ロレンスの歴史的な評価はいまだに定着していないのではないでしょうか。日本では古典的な名著である中野好夫『アラビアのロレンス』(岩波新書)でも、トルコへのアラブの反乱のキーになる人物で、アラブ諸民族の「解放」の夢を抱いていた一方で、サイクス=ピコ協定など現実には機会主義的外交を繰り返すイギリスの一将校としての位置の矛盾に葛藤する人物としてもすでに描かれていました。
中野氏の著作は名文とその洞察力で、歴史的に修正される面があるにせよ、とても面白く、今回、このエントリーを書くために読んでみたのですが、ぐいぐい引き込まれます。切手の題材になったディビッド・リーン監督の『アラビアのロレンス』もまた現代においても名作、しかも断トツの名作の地位は揺るがないと思います。現実のロレンスの評価にはさまざまな修正や新解釈があるかと思いますが、個人的には中野本とリーンの映画は、誰もがかならず読み、見た方がいい名作だと確信しています。

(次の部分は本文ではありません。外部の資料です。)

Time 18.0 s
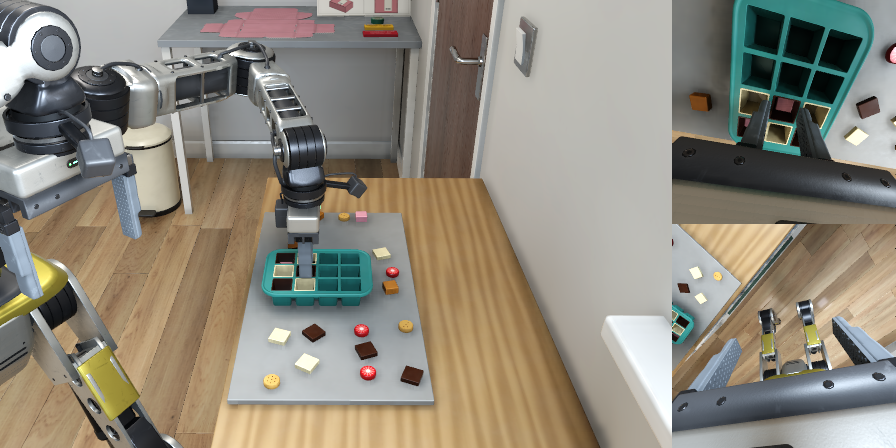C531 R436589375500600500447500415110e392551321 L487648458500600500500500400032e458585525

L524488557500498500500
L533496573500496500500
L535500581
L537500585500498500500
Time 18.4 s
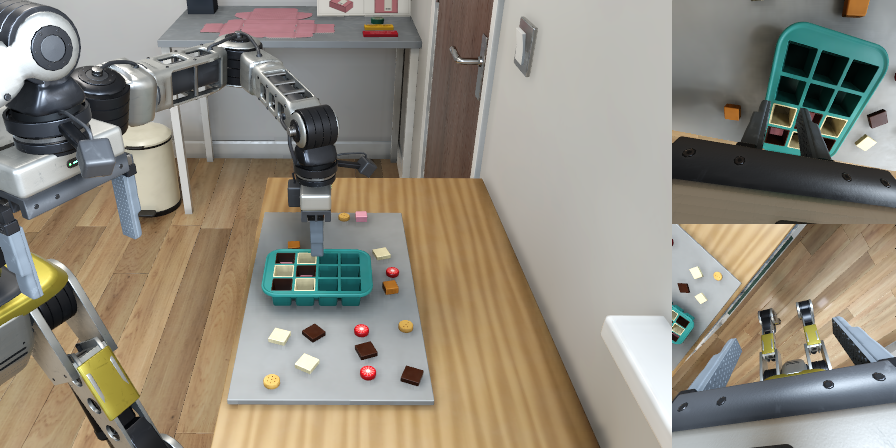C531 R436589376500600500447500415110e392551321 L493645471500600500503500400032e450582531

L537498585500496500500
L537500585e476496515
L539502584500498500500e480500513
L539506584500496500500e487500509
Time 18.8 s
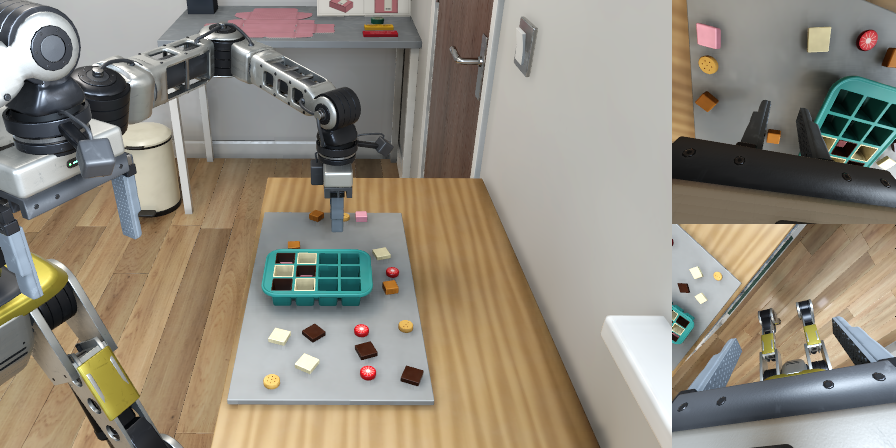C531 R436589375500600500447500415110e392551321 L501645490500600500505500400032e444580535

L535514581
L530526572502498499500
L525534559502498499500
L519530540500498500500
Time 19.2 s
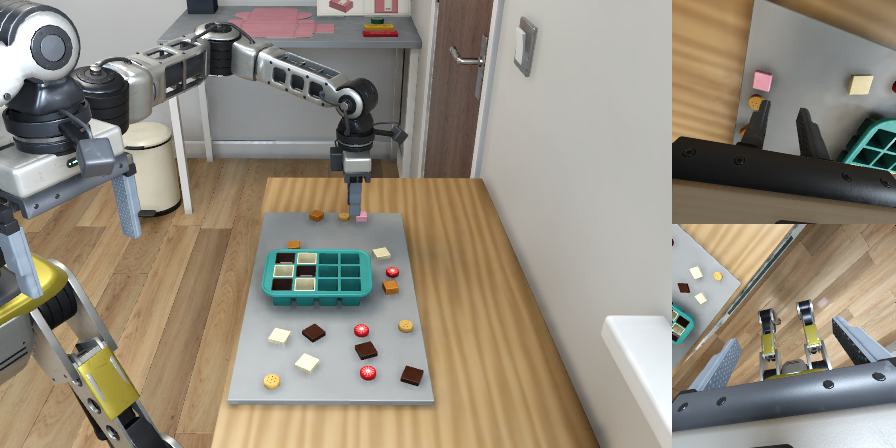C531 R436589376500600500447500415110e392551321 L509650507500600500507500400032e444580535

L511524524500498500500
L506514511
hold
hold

中野好夫氏は、ロレンスを常に、先に述べた外的な(=政治的な)矛盾との葛藤だけではなく、内面にもさまざまな矛盾を抱える人物として描いています。自己承認欲というかいまなら中二病的な拗らせ方と、他方での活動家気質の葛藤は、ロレンスの肉体への自己被虐的なとらえ方と、ホモセクシャル的な嗜好との対照とも絡んで、複雑なロレンス像を今日まで伝えています。そして映画『アラビアのロレンス』もこのさまざまな二面性が同居するロレンス像をダイナミックな映像とともに活写していて、やはり興味が尽きません。